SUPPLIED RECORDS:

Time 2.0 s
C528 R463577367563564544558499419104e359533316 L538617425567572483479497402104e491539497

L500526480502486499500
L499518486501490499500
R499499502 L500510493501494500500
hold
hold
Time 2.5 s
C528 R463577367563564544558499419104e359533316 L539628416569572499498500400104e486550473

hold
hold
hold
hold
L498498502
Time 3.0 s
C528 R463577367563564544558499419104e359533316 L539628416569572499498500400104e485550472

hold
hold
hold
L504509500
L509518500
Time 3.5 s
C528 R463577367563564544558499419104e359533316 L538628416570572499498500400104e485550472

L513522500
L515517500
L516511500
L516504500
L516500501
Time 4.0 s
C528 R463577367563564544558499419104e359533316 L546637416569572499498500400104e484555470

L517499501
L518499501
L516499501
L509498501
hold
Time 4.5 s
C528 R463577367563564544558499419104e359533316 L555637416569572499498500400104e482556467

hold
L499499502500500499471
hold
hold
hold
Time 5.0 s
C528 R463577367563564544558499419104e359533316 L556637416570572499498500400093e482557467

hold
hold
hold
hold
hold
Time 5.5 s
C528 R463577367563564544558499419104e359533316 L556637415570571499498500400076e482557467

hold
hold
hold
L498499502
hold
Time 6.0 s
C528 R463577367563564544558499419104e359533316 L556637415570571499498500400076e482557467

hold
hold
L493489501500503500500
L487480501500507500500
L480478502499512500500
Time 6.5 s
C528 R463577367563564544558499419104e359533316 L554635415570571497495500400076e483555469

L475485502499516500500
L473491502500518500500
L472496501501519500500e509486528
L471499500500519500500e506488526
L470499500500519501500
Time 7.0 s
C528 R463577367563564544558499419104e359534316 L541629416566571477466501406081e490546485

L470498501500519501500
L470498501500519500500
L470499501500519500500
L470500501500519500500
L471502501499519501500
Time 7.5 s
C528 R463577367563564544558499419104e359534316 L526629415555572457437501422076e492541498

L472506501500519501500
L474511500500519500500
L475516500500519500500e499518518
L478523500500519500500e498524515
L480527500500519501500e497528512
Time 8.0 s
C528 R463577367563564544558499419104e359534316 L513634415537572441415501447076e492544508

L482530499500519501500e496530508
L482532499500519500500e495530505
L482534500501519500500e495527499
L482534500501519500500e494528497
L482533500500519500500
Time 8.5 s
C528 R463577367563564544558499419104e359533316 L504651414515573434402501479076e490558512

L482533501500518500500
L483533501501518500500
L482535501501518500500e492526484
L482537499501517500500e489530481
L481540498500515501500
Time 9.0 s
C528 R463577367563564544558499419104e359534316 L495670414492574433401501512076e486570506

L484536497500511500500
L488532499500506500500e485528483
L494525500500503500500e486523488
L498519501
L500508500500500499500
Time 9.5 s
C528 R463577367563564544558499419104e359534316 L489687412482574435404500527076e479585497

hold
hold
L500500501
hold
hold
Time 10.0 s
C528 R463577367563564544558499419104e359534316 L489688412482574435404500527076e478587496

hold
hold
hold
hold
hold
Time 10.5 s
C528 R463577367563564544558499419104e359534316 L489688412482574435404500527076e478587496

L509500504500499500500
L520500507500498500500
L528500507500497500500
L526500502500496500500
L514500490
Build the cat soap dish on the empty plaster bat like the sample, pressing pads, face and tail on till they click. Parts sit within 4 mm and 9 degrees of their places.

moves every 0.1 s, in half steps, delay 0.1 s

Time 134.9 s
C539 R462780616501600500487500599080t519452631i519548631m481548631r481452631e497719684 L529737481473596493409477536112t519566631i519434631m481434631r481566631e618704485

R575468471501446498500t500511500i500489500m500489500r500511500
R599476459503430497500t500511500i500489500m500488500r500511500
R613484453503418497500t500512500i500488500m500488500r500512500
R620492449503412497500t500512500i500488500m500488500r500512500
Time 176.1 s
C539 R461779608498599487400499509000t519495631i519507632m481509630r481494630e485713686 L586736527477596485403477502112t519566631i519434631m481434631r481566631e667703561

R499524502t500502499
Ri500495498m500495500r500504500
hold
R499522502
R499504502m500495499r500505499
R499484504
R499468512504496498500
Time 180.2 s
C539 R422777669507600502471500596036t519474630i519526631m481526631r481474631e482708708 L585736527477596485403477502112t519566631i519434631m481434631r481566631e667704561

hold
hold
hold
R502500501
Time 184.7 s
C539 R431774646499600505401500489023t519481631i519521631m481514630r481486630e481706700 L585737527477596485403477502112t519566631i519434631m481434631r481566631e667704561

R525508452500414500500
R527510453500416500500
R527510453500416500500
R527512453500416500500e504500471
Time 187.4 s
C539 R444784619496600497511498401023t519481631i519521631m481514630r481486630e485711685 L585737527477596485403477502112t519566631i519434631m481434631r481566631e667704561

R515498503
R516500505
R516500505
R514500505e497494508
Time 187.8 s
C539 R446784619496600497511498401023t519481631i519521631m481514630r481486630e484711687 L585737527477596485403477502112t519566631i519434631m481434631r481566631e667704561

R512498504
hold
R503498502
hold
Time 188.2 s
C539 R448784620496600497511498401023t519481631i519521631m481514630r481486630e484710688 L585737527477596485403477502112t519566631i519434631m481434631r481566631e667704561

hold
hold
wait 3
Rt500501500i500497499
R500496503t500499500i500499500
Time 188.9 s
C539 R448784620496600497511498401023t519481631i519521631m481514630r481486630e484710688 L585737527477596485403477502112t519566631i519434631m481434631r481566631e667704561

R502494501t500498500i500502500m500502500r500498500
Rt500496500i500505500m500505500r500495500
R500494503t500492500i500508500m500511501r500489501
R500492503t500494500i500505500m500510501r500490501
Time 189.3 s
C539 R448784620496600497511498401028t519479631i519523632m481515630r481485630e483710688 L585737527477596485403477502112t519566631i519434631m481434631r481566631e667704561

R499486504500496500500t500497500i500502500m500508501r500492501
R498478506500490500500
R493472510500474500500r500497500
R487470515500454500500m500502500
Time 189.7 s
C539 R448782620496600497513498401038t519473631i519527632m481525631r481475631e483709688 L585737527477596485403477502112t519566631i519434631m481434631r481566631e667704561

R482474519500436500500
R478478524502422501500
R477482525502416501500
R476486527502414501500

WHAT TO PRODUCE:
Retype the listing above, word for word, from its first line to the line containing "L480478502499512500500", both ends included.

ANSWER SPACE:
Time 2.0 s
C528 R463577367563564544558499419104e359533316 L538617425567572483479497402104e491539497

L500526480502486499500
L499518486501490499500
R499499502 L500510493501494500500
hold
hold
Time 2.5 s
C528 R463577367563564544558499419104e359533316 L539628416569572499498500400104e486550473

hold
hold
hold
hold
L498498502
Time 3.0 s
C528 R463577367563564544558499419104e359533316 L539628416569572499498500400104e485550472

hold
hold
hold
L504509500
L509518500
Time 3.5 s
C528 R463577367563564544558499419104e359533316 L538628416570572499498500400104e485550472

L513522500
L515517500
L516511500
L516504500
L516500501
Time 4.0 s
C528 R463577367563564544558499419104e359533316 L546637416569572499498500400104e484555470

L517499501
L518499501
L516499501
L509498501
hold
Time 4.5 s
C528 R463577367563564544558499419104e359533316 L555637416569572499498500400104e482556467

hold
L499499502500500499471
hold
hold
hold
Time 5.0 s
C528 R463577367563564544558499419104e359533316 L556637416570572499498500400093e482557467

hold
hold
hold
hold
hold
Time 5.5 s
C528 R463577367563564544558499419104e359533316 L556637415570571499498500400076e482557467

hold
hold
hold
L498499502
hold
Time 6.0 s
C528 R463577367563564544558499419104e359533316 L556637415570571499498500400076e482557467

hold
hold
L493489501500503500500
L487480501500507500500
L480478502499512500500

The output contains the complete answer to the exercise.